Development of a semi-Lagrangian advection scheme for the NEMO ocean model (3.1)

Abstract

Abstract. As resolutions of ocean circulation models increase, the advective Courant number – the ratio between the distance travelled by a fluid parcel in one time step and the grid size – becomes the most stringent factor limiting model time steps. Some atmospheric models have escaped this limit by using an implicit or semi-implicit semi-Lagrangian formulation of advection, which calculates materially conserved fluid properties along trajectories which follow the fluid motion and end at prescribed grid points.
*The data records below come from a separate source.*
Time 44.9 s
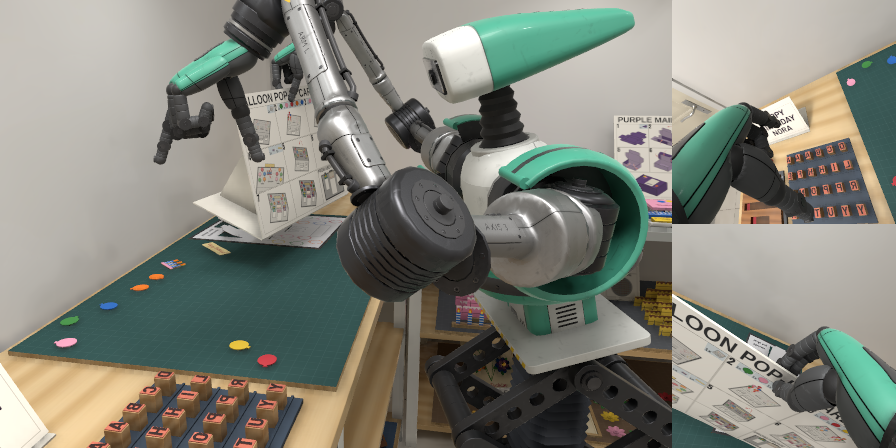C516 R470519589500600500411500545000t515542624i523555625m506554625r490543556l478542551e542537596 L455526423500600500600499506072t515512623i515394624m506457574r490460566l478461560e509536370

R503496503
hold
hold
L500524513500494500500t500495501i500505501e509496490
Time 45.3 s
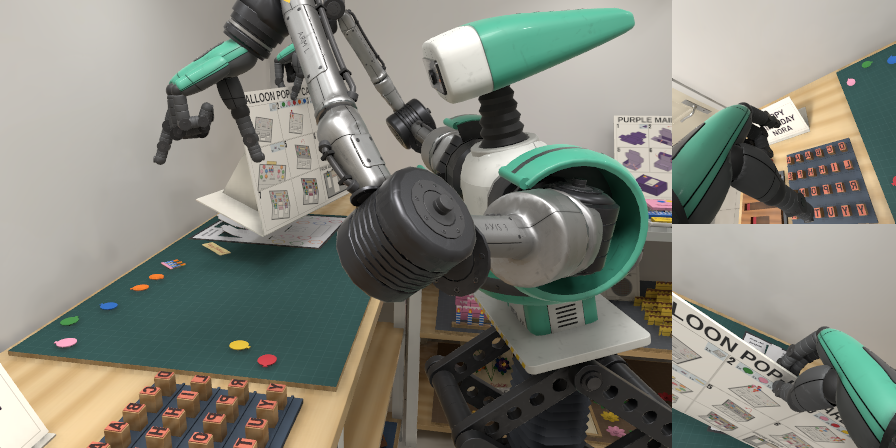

Unfortunately, this formulation is not straightforward in ocean contexts, where the irregular, interior boundaries imposed by the shore and bottom orography are incompatible with traditional trajectory calculations. This work describes the adaptation of the semi-Lagrangian method as an advection module for an operational ocean model. We solve the difficulties of the ocean's internal boundaries by calculating parcel trajectories using a time-exponential formulation, which ensures that all parcel trajectories remain inside the ocean domain despite strong accelerations near the boundary. Additionally, we derive this method in a way that is compatible with the leapfrog time-stepping scheme used in the NEMO-OPA (Nucleus for European Modelling of the Ocean, Océan Parallélisé) ocean model, and we present simulation results for a simplified test case of flow past a model island and for 10-year free runs of the global ocean on the quarter-degree ORCA025 grid.